No mention was made of Event Data’s history and, as it is being compared to Lagotto, it is worth pointing out. When we started the project a few years ago, we intended to use Lagotto. Through an experimental trial period, in which time I worked very closely with Martin Fenner (who is largely responsible for Lagotto), we refined the data model. What we call an Event in Event Data began life as a Deposit in Lagotto. The Event Data’s schema is the Lagotto schema.

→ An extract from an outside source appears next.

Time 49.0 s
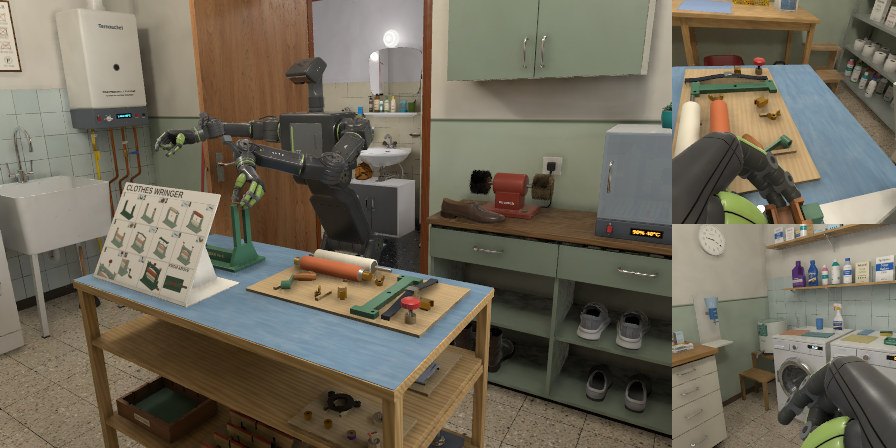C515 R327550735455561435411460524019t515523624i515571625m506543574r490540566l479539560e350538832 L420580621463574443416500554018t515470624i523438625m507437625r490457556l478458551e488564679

Lagotto was created by PLOS (originally as PLOS ALM) to collect article level metrics for individual publishers (in the first instance, PLOS). As we trialled it at Crossref we realised that it didn’t align with our objective to collect references instead of metrics, and the architecture was unsuitable for running as industry infrastructure. Our DOI metadata records individual references (rather than simple reference counts) and individual author IDs, (not simply “how many authors”). In the same way, we wanted to collect individual Tweet IDs, not just counts.

I am very grateful for Martin’s work on Lagotto. He is now Technical Director at DataCite, and Event Data is a joint project between Crossref and DataCite.

Conclusion

The authors have done a great job in understanding a range of providers that all seem to do approximately the same thing, but all do it a little differently. Whilst I hope that future studies will compare sources in more detail, I am glad that they found a method that applies to the current commonalities of all of the providers.

Crossref Event Data is a new paradigm in an established field. The extant players in this field are vertically integrated (collect their own data and do their own analysis), and our entry, like our other activities, deliberately focuses only on the infrastructure part of the chain.

Community data lives and dies by community scrutiny and uptake. We need people to conduct studies and analysis, and by making everything open we can help foster inquisitive altmetrics consumers and researchers.

There is a balance to be struck between giving people something that’s easy to use and something that’s precise but requires more effort to interpret. The length of the Event Data User Guide is testament to how much effort has been put into explaining how each data point is collected, but it also illustrates the complexity of the system. We would like to make the data, software and documentation “as simple as possible but no simpler”. I hope we’ve made progress since the study was started, but there is always room for improvement.

I hope this study is the first of many!